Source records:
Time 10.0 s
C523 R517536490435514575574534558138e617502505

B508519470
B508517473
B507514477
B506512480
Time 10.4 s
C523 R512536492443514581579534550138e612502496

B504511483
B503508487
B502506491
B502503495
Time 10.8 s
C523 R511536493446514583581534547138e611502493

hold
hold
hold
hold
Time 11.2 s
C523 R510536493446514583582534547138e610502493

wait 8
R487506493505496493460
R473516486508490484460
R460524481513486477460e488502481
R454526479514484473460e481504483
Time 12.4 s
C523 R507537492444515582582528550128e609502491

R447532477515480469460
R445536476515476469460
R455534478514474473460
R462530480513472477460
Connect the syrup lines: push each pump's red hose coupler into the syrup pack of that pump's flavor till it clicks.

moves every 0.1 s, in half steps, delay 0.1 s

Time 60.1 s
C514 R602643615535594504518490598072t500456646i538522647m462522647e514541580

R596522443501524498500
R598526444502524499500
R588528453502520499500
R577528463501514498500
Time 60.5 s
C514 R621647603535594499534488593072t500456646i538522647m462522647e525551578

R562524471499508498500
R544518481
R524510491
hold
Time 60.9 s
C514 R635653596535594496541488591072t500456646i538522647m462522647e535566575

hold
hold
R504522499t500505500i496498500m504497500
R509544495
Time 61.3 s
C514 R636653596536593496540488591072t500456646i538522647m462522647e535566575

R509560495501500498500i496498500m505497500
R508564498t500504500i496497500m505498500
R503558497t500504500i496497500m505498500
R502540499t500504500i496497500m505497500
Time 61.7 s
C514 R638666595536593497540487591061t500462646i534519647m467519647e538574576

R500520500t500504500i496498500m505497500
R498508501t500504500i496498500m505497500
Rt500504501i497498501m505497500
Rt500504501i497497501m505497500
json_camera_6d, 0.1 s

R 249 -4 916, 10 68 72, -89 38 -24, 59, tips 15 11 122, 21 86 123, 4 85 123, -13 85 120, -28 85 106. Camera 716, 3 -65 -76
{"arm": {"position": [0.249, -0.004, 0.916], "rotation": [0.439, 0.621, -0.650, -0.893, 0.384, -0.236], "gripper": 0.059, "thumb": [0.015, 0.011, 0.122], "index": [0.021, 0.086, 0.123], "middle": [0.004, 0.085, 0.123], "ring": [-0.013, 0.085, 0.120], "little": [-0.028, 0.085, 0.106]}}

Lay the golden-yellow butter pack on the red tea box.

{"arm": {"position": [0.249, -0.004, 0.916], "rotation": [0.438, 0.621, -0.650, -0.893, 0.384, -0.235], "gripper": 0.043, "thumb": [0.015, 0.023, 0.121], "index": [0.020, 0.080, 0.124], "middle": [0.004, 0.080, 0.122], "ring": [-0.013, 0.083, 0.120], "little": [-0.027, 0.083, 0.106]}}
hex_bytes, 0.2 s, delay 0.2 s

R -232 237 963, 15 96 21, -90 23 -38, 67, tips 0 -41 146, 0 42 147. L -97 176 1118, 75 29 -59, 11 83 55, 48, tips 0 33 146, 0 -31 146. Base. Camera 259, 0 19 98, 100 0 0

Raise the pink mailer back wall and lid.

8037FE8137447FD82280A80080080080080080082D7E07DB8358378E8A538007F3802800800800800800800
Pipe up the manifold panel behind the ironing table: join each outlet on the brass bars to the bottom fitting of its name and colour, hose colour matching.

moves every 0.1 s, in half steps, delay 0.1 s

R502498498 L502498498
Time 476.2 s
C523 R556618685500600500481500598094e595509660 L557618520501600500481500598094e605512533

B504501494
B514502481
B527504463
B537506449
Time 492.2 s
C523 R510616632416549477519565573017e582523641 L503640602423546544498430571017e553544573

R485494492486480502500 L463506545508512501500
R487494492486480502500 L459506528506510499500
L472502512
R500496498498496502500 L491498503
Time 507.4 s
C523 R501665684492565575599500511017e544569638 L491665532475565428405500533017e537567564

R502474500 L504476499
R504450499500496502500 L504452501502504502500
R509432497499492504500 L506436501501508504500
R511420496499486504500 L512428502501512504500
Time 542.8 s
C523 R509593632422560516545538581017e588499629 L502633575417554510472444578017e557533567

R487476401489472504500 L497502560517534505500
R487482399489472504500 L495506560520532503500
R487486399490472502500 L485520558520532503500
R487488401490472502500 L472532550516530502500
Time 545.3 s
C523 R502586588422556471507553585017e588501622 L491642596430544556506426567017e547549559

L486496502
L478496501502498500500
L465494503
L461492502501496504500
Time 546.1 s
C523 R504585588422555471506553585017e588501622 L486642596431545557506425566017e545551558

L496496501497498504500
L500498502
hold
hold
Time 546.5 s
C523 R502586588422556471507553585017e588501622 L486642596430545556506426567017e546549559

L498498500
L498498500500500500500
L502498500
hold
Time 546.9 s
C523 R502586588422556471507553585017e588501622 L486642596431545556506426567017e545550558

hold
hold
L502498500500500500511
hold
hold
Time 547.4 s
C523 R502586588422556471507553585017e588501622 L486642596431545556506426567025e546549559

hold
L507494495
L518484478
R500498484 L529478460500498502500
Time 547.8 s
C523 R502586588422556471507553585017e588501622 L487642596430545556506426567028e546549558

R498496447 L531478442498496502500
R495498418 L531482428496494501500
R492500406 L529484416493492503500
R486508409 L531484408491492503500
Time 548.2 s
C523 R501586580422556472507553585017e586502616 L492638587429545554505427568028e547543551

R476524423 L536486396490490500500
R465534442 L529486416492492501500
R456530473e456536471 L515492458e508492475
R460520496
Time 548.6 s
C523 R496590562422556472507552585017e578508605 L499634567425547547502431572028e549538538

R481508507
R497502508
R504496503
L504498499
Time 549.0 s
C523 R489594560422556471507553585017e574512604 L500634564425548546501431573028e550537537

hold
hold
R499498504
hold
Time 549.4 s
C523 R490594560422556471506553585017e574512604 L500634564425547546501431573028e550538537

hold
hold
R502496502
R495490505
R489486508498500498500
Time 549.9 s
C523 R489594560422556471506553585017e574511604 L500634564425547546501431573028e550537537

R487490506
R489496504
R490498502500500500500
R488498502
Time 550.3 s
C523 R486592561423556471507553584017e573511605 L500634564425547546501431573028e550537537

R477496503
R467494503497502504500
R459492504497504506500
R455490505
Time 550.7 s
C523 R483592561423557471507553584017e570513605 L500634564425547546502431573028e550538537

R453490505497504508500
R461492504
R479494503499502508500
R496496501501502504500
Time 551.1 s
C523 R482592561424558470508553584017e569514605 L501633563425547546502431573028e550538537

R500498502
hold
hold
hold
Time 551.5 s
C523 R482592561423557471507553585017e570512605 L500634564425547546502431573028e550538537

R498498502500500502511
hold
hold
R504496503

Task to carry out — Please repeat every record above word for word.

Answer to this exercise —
Time 10.0 s
C523 R517536490435514575574534558138e617502505

B508519470
B508517473
B507514477
B506512480
Time 10.4 s
C523 R512536492443514581579534550138e612502496

B504511483
B503508487
B502506491
B502503495
Time 10.8 s
C523 R511536493446514583581534547138e611502493

hold
hold
hold
hold
Time 11.2 s
C523 R510536493446514583582534547138e610502493

wait 8
R487506493505496493460
R473516486508490484460
R460524481513486477460e488502481
R454526479514484473460e481504483
Time 12.4 s
C523 R507537492444515582582528550128e609502491

R447532477515480469460
R445536476515476469460
R455534478514474473460
R462530480513472477460
Connect the syrup lines: push each pump's red hose coupler into the syrup pack of that pump's flavor till it clicks.

moves every 0.1 s, in half steps, delay 0.1 s

Time 60.1 s
C514 R602643615535594504518490598072t500456646i538522647m462522647e514541580

R596522443501524498500
R598526444502524499500
R588528453502520499500
R577528463501514498500
Time 60.5 s
C514 R621647603535594499534488593072t500456646i538522647m462522647e525551578

R562524471499508498500
R544518481
R524510491
hold
Time 60.9 s
C514 R635653596535594496541488591072t500456646i538522647m462522647e535566575

hold
hold
R504522499t500505500i496498500m504497500
R509544495
Time 61.3 s
C514 R636653596536593496540488591072t500456646i538522647m462522647e535566575

R509560495501500498500i496498500m505497500
R508564498t500504500i496497500m505498500
R503558497t500504500i496497500m505498500
R502540499t500504500i496497500m505497500
Time 61.7 s
C514 R638666595536593497540487591061t500462646i534519647m467519647e538574576

R500520500t500504500i496498500m505497500
R498508501t500504500i496498500m505497500
Rt500504501i497498501m505497500
Rt500504501i497497501m505497500
json_camera_6d, 0.1 s

R 249 -4 916, 10 68 72, -89 38 -24, 59, tips 15 11 122, 21 86 123, 4 85 123, -13 85 120, -28 85 106. Camera 716, 3 -65 -76
{"arm": {"position": [0.249, -0.004, 0.916], "rotation": [0.439, 0.621, -0.650, -0.893, 0.384, -0.236], "gripper": 0.059, "thumb": [0.015, 0.011, 0.122], "index": [0.021, 0.086, 0.123], "middle": [0.004, 0.085, 0.123], "ring": [-0.013, 0.085, 0.120], "little": [-0.028, 0.085, 0.106]}}

Lay the golden-yellow butter pack on the red tea box.

{"arm": {"position": [0.249, -0.004, 0.916], "rotation": [0.438, 0.621, -0.650, -0.893, 0.384, -0.235], "gripper": 0.043, "thumb": [0.015, 0.023, 0.121], "index": [0.020, 0.080, 0.124], "middle": [0.004, 0.080, 0.122], "ring": [-0.013, 0.083, 0.120], "little": [-0.027, 0.083, 0.106]}}
hex_bytes, 0.2 s, delay 0.2 s

R -232 237 963, 15 96 21, -90 23 -38, 67, tips 0 -41 146, 0 42 147. L -97 176 1118, 75 29 -59, 11 83 55, 48, tips 0 33 146, 0 -31 146. Base. Camera 259, 0 19 98, 100 0 0

Raise the pink mailer back wall and lid.

8037FE8137447FD82280A80080080080080080082D7E07DB8358378E8A538007F3802800800800800800800
Pipe up the manifold panel behind the ironing table: join each outlet on the brass bars to the bottom fitting of its name and colour, hose colour matching.

moves every 0.1 s, in half steps, delay 0.1 s

R502498498 L502498498
Time 476.2 s
C523 R556618685500600500481500598094e595509660 L557618520501600500481500598094e605512533

B504501494
B514502481
B527504463
B537506449
Time 492.2 s
C523 R510616632416549477519565573017e582523641 L503640602423546544498430571017e553544573

R485494492486480502500 L463506545508512501500
R487494492486480502500 L459506528506510499500
L472502512
R500496498498496502500 L491498503
Time 507.4 s
C523 R501665684492565575599500511017e544569638 L491665532475565428405500533017e537567564

R502474500 L504476499
R504450499500496502500 L504452501502504502500
R509432497499492504500 L506436501501508504500
R511420496499486504500 L512428502501512504500
Time 542.8 s
C523 R509593632422560516545538581017e588499629 L502633575417554510472444578017e557533567

R487476401489472504500 L497502560517534505500
R487482399489472504500 L495506560520532503500
R487486399490472502500 L485520558520532503500
R487488401490472502500 L472532550516530502500
Time 545.3 s
C523 R502586588422556471507553585017e588501622 L491642596430544556506426567017e547549559

L486496502
L478496501502498500500
L465494503
L461492502501496504500
Time 546.1 s
C523 R504585588422555471506553585017e588501622 L486642596431545557506425566017e545551558

L496496501497498504500
L500498502
hold
hold
Time 546.5 s
C523 R502586588422556471507553585017e588501622 L486642596430545556506426567017e546549559

L498498500
L498498500500500500500
L502498500
hold
Time 546.9 s
C523 R502586588422556471507553585017e588501622 L486642596431545556506426567017e545550558

hold
hold
L502498500500500500511
hold
hold
Time 547.4 s
C523 R502586588422556471507553585017e588501622 L486642596431545556506426567025e546549559

hold
L507494495
L518484478
R500498484 L529478460500498502500
Time 547.8 s
C523 R502586588422556471507553585017e588501622 L487642596430545556506426567028e546549558

R498496447 L531478442498496502500
R495498418 L531482428496494501500
R492500406 L529484416493492503500
R486508409 L531484408491492503500
Time 548.2 s
C523 R501586580422556472507553585017e586502616 L492638587429545554505427568028e547543551

R476524423 L536486396490490500500
R465534442 L529486416492492501500
R456530473e456536471 L515492458e508492475
R460520496
Time 548.6 s
C523 R496590562422556472507552585017e578508605 L499634567425547547502431572028e549538538

R481508507
R497502508
R504496503
L504498499
Time 549.0 s
C523 R489594560422556471507553585017e574512604 L500634564425548546501431573028e550537537

hold
hold
R499498504
hold
Time 549.4 s
C523 R490594560422556471506553585017e574512604 L500634564425547546501431573028e550538537

hold
hold
R502496502
R495490505
R489486508498500498500
Time 549.9 s
C523 R489594560422556471506553585017e574511604 L500634564425547546501431573028e550537537

R487490506
R489496504
R490498502500500500500
R488498502
Time 550.3 s
C523 R486592561423556471507553584017e573511605 L500634564425547546501431573028e550537537

R477496503
R467494503497502504500
R459492504497504506500
R455490505
Time 550.7 s
C523 R483592561423557471507553584017e570513605 L500634564425547546502431573028e550538537

R453490505497504508500
R461492504
R479494503499502508500
R496496501501502504500
Time 551.1 s
C523 R482592561424558470508553584017e569514605 L501633563425547546502431573028e550538537

R500498502
hold
hold
hold
Time 551.5 s
C523 R482592561423557471507553585017e570512605 L500634564425547546502431573028e550538537

R498498502500500502511
hold
hold
R504496503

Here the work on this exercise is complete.